As to how such an error could have occurred in the first place, Isaacson said he was just as puzzled as anyone else. “We never heard an explanation, whether it was an editorial glitch or a deliberate decision. But considering Israel’s prominence in the scientific world and UNESCO’s history regarding Israel, I cannot believe that political considerations were not part of the exclusion.”
Gretchen Kalonji, assistant director general for Natural Sciences at UNESCO, respectfully disagrees. “I don’t know the details of how this omission came about, but the folks responsible for the report are not with us anymore,” she said. “The report has changed in format over the years, and previous versions had Israel prominently featured. But the omission was definitely not politically motivated.
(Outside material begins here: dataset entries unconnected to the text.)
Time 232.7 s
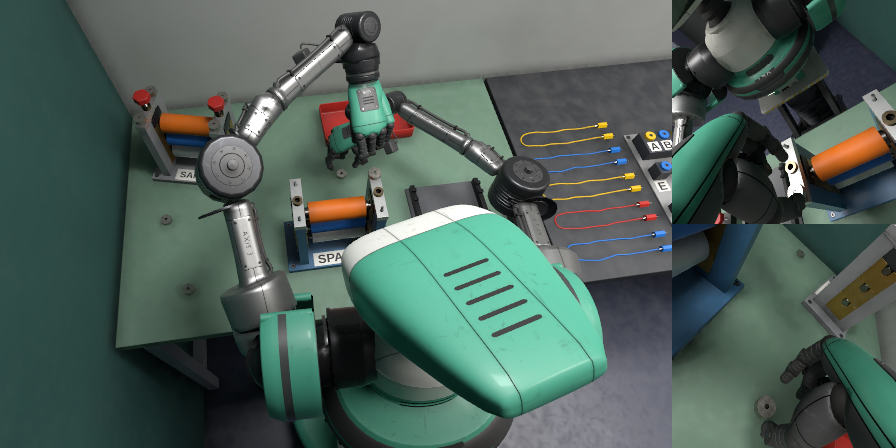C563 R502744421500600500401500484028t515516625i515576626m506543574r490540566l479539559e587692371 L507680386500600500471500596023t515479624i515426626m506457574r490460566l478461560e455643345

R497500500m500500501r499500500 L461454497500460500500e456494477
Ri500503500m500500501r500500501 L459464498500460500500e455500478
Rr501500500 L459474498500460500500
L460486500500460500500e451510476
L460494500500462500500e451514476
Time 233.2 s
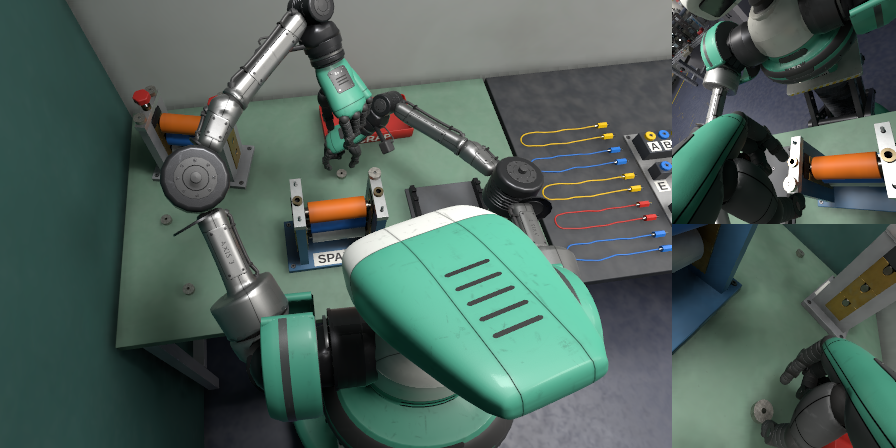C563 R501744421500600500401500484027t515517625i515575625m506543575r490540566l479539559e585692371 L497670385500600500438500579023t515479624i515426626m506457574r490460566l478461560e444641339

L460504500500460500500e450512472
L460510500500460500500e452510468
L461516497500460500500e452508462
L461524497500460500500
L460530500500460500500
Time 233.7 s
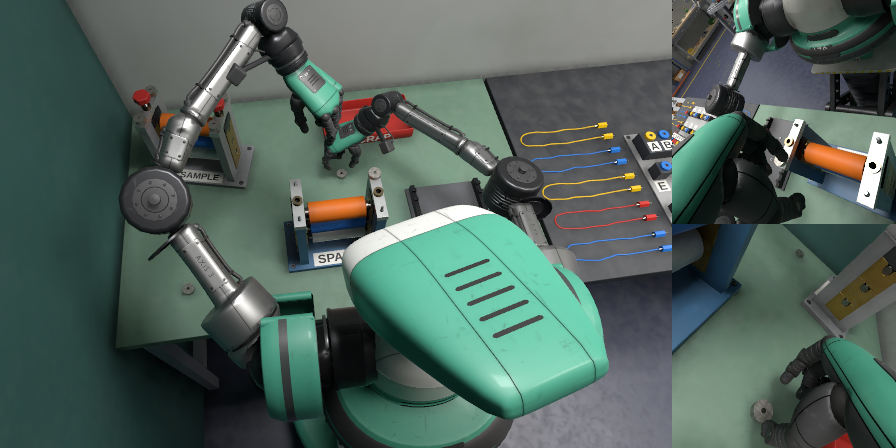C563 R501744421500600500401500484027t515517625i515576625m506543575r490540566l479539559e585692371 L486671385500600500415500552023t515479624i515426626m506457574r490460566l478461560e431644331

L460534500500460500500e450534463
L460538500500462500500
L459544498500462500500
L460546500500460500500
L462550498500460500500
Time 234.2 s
We have had good ties with Israeli scientists for many years, and we intend to post the chapter on Israeli achievements in the 2005-2010 report.”
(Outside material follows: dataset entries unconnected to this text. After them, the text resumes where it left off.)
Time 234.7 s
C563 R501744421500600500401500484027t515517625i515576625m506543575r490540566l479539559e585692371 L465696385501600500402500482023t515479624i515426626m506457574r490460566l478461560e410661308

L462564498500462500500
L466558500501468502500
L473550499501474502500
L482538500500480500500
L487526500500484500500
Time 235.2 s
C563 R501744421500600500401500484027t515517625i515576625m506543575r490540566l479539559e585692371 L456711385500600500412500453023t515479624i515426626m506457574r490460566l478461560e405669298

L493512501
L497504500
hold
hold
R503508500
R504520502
In addition, Kalonji said, UNESCO is initiating a new project highlighting scientific accomplishments by country; Israel will be the first to be honored. And, she added, a special interview UNESCO conducted with Professor Ruth Arnon, director of the Israeli Academy of Sciences (and co-developer of Copaxone), is to be posted “in the coming weeks” on UNESCO’s website.
For the Israeli official, it’s about time. “When Dan Shechtman won the Nobel Prize for Chemistry last year, we suggested to UNESCO that this would be the perfect time to update the online version of the report,” he said. “They refused.”
Science and Technology Minister Hershkowitz, for his part, said that he “congratulated UNESCO for its decision to release reports that include Israel’s accomplishments in science in a respectable and clear manner that cannot be ignored.” Hershkowitz met with Bokova last year to discuss a number of issues, and in an interview with Haaretz, Bokova said that she had promised Hershkowitz that UNESCO would present Israel’s scientific achievements “at the first opportunity. We are very proud to honor Israeli researchers,” Bokova said in the interview. “Professor Ada Yonath was named a UNESCO ‘Woman of Science’ a year before she won the Nobel Prize. We have become an avenue to the Prize, and we are very proud of this.”
But despite official reassurances that UNESCO respects Israel’s scientific accomplishments, the Israeli official said that the saga of the Science Report is more representative of Israel’s experience with UNESCO than the aforementioned positive comments. “The Science Report is not the only publication that we have been trying to get UNESCO to change,” he said. “The organization’s History of Humanity, we feel, is very biased against Israel.”
That, however, is another story and another battle, the official said. For now, he is happy that UNESCO has committed to making the changes in the science report. “Of course now we are waiting for them to actually fulfill their promise,” the official said. “When dealing with UNESCO, I have come to realize, seeing is believing.”